The fifth ray extension preferably is made of material that does not fully collapse under the body's weight in propulsion so that the small toe can curve over the extension during midstance and propulsion so the extension can act as a lever. The extension provides a stabilization system that directs the foot action forward simultaneously with all lesser digits in a stable forward recovery extended position for the most efficient and least stressful manner for producing motion. The extension is flat but the thickness may, but need not necessarily, be made such as to compensate for functional lateral imbalance as measured across the foot at the distal portion of the metatarsals or the midportions of the phalanges. The extension 10b having some thickness does compensate in any event for lateral imbalance at the midportions of the phalanges. The extension should be flat and as wide or somewhat wider than the fifth phalanx but should not reach the fourth phalanx.

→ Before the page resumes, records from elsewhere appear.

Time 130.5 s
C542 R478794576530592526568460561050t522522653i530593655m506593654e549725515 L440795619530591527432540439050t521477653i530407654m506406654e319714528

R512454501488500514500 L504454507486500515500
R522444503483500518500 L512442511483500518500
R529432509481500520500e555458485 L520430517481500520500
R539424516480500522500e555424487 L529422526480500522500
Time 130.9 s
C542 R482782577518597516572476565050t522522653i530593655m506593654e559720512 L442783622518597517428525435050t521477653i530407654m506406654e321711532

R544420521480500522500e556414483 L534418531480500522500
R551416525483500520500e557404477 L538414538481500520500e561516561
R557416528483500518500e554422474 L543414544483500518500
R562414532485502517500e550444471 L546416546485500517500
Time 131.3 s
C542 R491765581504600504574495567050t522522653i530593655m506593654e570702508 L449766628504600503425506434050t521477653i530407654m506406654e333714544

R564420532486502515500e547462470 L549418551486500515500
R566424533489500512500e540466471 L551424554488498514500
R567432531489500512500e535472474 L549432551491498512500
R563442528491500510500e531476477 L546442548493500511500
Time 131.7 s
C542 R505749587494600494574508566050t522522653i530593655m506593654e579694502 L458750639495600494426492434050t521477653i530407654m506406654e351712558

Preferably, the remainder of the foot proximal to the proximal phalanges is also supported by the base member 10a that is contiguous and/or integral with the fifth ray extension. This foot support preferably should be composed of a semi-rigid material, thereby permitting a pivotal movement of the extension relative to the support.

The anatomical position of the 5th ray extension is such that it extends to the middle of the proximal phalanx for dynamic balance and pathomechanically for better function control and stability in forward motion This position is optimum because the lumbricalis and the interossei muscles attach to the phalanges at approximately this position.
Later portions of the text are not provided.